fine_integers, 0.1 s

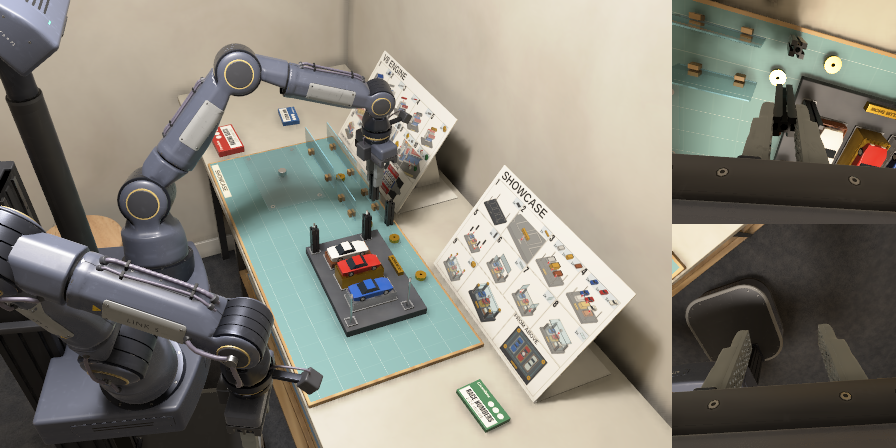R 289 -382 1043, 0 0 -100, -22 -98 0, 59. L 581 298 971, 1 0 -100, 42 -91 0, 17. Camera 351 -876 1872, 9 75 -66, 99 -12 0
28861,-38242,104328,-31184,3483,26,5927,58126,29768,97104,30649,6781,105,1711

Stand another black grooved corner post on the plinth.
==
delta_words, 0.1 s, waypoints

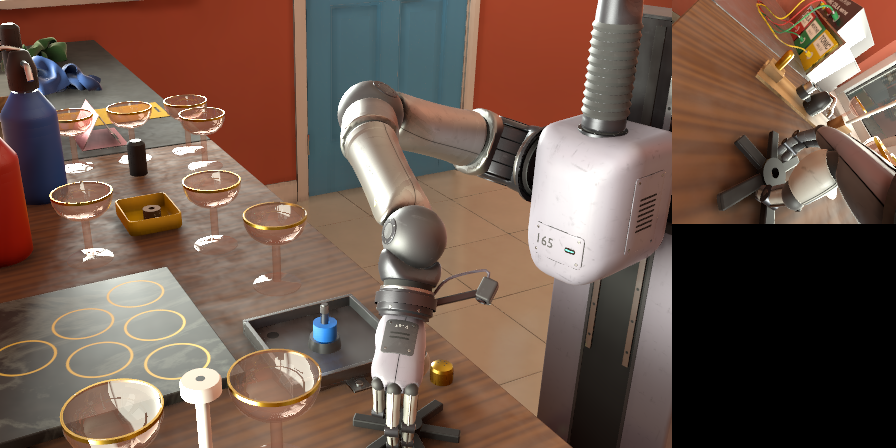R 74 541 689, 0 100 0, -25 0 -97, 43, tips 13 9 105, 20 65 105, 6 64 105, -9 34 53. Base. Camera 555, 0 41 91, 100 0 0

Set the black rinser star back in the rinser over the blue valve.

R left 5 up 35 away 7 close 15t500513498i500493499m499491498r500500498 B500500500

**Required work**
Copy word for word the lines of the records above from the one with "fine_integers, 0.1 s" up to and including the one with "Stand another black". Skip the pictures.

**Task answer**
fine_integers, 0.1 s

R 289 -382 1043, 0 0 -100, -22 -98 0, 59. L 581 298 971, 1 0 -100, 42 -91 0, 17. Camera 351 -876 1872, 9 75 -66, 99 -12 0
28861,-38242,104328,-31184,3483,26,5927,58126,29768,97104,30649,6781,105,1711

Stand another black grooved corner post on the plinth.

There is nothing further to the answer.